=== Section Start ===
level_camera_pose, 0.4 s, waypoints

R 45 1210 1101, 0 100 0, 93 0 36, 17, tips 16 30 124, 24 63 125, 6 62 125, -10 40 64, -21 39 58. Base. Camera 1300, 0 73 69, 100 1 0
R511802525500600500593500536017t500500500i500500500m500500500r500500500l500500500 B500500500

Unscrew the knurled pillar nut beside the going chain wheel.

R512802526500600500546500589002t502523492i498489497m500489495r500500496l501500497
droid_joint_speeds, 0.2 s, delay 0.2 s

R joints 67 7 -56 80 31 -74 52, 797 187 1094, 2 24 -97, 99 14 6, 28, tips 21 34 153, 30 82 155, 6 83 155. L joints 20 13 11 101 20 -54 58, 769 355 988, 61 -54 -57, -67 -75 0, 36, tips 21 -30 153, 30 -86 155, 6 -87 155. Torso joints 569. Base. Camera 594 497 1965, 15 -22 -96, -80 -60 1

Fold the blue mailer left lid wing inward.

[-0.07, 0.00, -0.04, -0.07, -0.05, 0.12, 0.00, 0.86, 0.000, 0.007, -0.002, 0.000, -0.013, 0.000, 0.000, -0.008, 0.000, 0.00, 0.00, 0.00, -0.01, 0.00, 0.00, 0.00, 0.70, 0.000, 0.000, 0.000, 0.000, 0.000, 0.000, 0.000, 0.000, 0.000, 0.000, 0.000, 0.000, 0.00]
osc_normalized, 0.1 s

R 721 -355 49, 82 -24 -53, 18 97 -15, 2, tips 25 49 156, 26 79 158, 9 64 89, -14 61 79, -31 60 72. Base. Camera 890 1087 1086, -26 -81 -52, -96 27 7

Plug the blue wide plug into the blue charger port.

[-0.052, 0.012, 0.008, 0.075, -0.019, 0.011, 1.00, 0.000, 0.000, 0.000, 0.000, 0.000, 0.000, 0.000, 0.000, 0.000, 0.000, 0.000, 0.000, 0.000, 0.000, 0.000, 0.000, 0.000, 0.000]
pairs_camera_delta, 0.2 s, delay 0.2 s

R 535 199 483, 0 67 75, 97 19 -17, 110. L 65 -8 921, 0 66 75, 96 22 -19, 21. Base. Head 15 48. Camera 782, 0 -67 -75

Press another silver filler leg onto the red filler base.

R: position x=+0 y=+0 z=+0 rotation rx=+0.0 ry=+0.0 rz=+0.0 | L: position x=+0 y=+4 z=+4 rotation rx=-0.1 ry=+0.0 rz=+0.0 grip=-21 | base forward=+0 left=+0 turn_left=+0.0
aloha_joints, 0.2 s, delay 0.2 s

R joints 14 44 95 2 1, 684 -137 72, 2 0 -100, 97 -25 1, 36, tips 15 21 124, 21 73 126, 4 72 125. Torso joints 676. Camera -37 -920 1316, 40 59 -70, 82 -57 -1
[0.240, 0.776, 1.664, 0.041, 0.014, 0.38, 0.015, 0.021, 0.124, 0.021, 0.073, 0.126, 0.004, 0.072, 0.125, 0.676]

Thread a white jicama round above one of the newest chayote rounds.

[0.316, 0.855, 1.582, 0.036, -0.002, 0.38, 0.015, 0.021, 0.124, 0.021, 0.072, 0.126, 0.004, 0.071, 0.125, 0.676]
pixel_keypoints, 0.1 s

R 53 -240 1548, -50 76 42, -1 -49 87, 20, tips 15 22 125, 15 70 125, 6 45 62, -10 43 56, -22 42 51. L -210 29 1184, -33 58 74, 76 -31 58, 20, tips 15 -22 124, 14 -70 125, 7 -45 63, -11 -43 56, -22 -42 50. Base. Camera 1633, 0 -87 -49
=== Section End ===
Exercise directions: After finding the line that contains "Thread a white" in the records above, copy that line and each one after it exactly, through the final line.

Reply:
Thread a white jicama round above one of the newest chayote rounds.

[0.316, 0.855, 1.582, 0.036, -0.002, 0.38, 0.015, 0.021, 0.124, 0.021, 0.072, 0.126, 0.004, 0.071, 0.125, 0.676]
pixel_keypoints, 0.1 s

R 53 -240 1548, -50 76 42, -1 -49 87, 20, tips 15 22 125, 15 70 125, 6 45 62, -10 43 56, -22 42 51. L -210 29 1184, -33 58 74, 76 -31 58, 20, tips 15 -22 124, 14 -70 125, 7 -45 63, -11 -43 56, -22 -42 50. Base. Camera 1633, 0 -87 -49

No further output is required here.